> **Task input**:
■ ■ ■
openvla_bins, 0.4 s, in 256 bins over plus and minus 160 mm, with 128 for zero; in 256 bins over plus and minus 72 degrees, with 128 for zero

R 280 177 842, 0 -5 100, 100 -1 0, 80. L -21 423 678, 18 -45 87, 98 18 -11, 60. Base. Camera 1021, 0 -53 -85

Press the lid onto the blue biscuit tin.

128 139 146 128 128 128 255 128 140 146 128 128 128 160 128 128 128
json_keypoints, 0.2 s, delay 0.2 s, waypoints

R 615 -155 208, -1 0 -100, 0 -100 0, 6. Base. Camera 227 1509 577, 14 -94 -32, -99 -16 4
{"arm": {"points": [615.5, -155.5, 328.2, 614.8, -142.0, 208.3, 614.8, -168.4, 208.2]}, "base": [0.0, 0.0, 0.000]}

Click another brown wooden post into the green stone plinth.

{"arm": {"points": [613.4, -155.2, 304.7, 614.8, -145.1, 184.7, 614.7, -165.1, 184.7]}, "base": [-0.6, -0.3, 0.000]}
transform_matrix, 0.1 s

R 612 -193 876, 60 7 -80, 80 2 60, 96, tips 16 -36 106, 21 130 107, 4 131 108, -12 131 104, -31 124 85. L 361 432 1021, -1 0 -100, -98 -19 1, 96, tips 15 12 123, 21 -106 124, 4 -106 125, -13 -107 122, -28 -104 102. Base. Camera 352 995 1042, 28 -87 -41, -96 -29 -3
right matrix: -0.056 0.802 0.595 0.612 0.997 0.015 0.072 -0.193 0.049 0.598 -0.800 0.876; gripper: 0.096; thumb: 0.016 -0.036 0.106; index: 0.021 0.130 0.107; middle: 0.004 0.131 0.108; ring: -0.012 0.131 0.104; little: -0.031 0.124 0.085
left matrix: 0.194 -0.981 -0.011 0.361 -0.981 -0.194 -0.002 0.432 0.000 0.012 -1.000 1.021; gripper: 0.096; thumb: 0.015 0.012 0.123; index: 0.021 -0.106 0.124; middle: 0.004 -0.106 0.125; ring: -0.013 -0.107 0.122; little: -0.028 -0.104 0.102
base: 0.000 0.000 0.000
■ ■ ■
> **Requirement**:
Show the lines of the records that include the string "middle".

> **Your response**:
right matrix: -0.056 0.802 0.595 0.612 0.997 0.015 0.072 -0.193 0.049 0.598 -0.800 0.876; gripper: 0.096; thumb: 0.016 -0.036 0.106; index: 0.021 0.130 0.107; middle: 0.004 0.131 0.108; ring: -0.012 0.131 0.104; little: -0.031 0.124 0.085
left matrix: 0.194 -0.981 -0.011 0.361 -0.981 -0.194 -0.002 0.432 0.000 0.012 -1.000 1.021; gripper: 0.096; thumb: 0.015 0.012 0.123; index: 0.021 -0.106 0.124; middle: 0.004 -0.106 0.125; ring: -0.013 -0.107 0.122; little: -0.028 -0.104 0.102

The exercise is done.